Two hundred hospitals closing withing the scheme of things is not a lot over 20 years. However, what logistics are left to care for the remaining people?
There is a cost issue or maybe it is a spending issue to obtain healthcare. When I see Trump’s son walk out to the media and claim we have a spending issue, it is the BS statement to make. Daddy’s 2017 tax did NOT promote overall economic activity to result in more tax revenue from what remained of taxes. So scrap the plan and put the taxes back in place which will fall more so on the upper income brackets and also less so on the lower brackets.

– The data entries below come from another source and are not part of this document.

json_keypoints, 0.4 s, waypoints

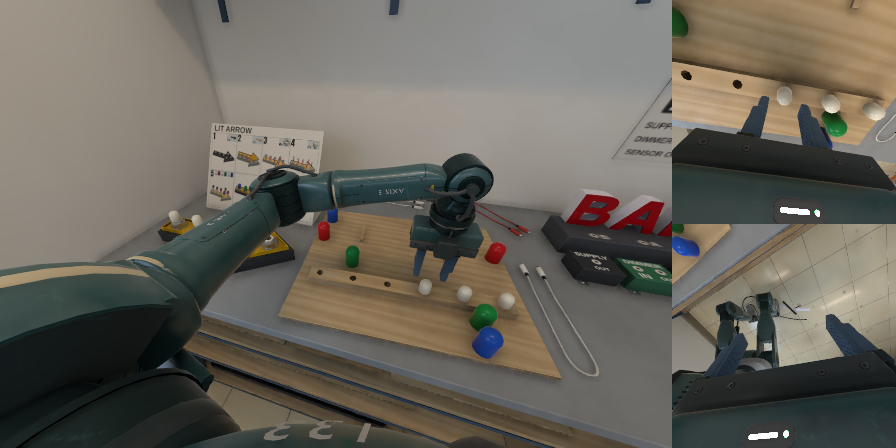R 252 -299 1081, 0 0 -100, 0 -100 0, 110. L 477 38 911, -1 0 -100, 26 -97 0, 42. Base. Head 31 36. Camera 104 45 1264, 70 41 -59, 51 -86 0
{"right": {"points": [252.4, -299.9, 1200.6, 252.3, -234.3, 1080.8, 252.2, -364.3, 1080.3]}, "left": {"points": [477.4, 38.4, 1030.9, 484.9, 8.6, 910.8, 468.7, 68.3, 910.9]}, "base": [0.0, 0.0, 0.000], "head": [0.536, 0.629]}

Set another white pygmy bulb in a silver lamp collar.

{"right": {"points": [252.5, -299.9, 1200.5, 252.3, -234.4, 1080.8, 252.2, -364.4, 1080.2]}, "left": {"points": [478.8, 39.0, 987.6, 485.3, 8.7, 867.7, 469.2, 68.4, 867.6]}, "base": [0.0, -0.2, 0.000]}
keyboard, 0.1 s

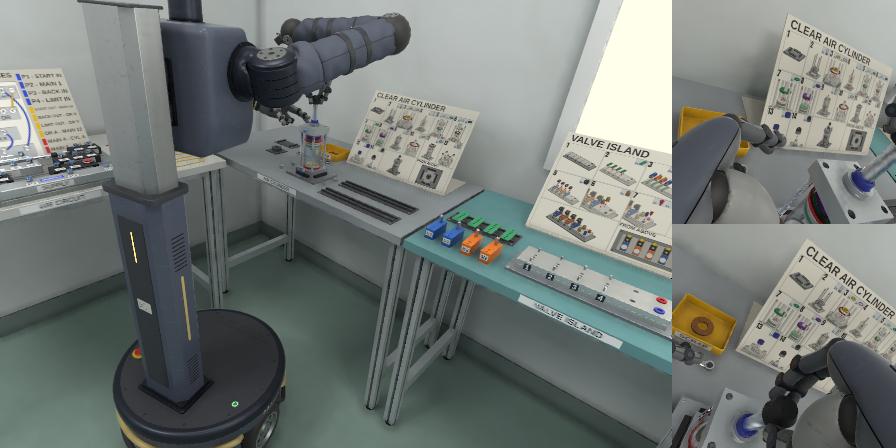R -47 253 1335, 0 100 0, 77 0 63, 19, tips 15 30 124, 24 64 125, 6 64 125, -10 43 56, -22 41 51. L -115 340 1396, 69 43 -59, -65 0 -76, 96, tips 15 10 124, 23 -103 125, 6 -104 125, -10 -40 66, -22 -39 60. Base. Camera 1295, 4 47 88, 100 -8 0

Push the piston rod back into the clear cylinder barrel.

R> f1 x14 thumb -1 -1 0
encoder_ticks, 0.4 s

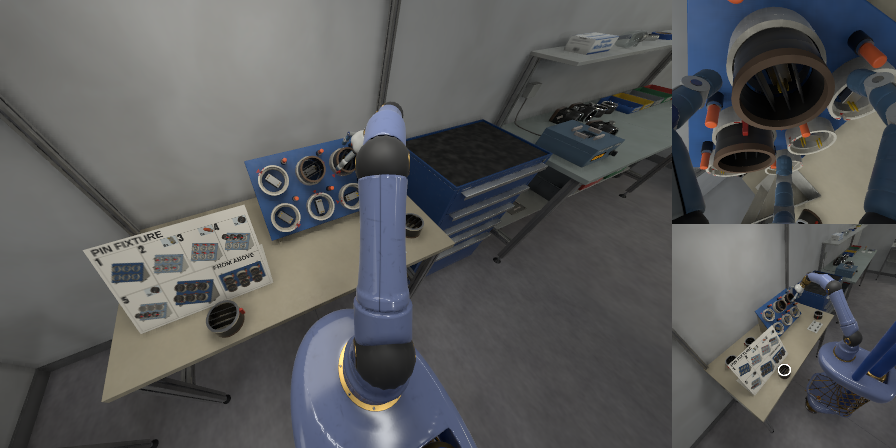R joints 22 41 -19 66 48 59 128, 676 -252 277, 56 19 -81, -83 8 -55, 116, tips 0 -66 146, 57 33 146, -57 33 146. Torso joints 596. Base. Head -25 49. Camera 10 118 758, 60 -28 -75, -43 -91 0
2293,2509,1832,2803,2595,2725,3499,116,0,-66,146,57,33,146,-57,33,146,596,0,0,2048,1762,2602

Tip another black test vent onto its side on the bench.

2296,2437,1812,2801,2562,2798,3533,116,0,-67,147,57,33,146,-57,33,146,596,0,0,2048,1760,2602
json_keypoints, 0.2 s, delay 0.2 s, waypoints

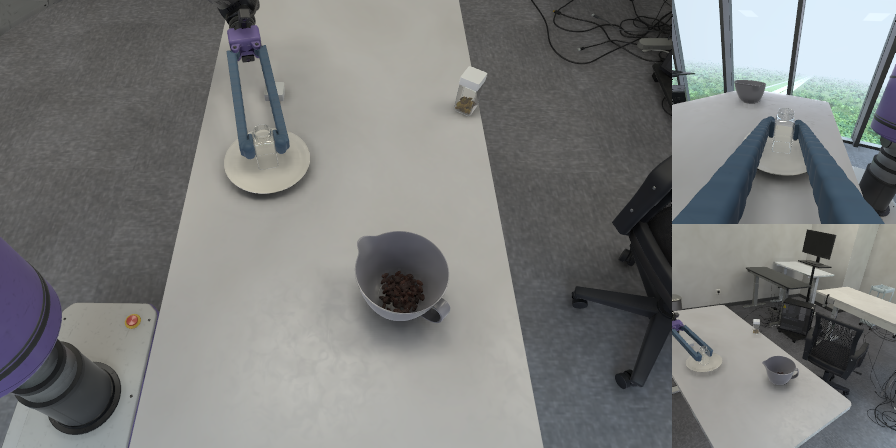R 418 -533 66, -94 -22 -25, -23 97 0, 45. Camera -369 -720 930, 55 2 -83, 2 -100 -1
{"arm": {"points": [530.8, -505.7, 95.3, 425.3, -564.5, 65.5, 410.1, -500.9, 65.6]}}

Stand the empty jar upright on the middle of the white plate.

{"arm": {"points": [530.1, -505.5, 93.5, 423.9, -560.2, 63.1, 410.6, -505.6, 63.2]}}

Elon should be jumping up and down like the 5-year old who would do similar when promised ice cream.
In this case, cost has outstripped revenue regardless of where it comes from today. Many people can not afford commercial insurance. The complaint is about Medicaid and nonrevenue producing healthcare to cover costs. There are factors in here needing to be explored such as Overhead costs in providing healthcare. Think about that Overhead for a while. Moving on . . .
“Many Rural Hospitals at Risk of Closing”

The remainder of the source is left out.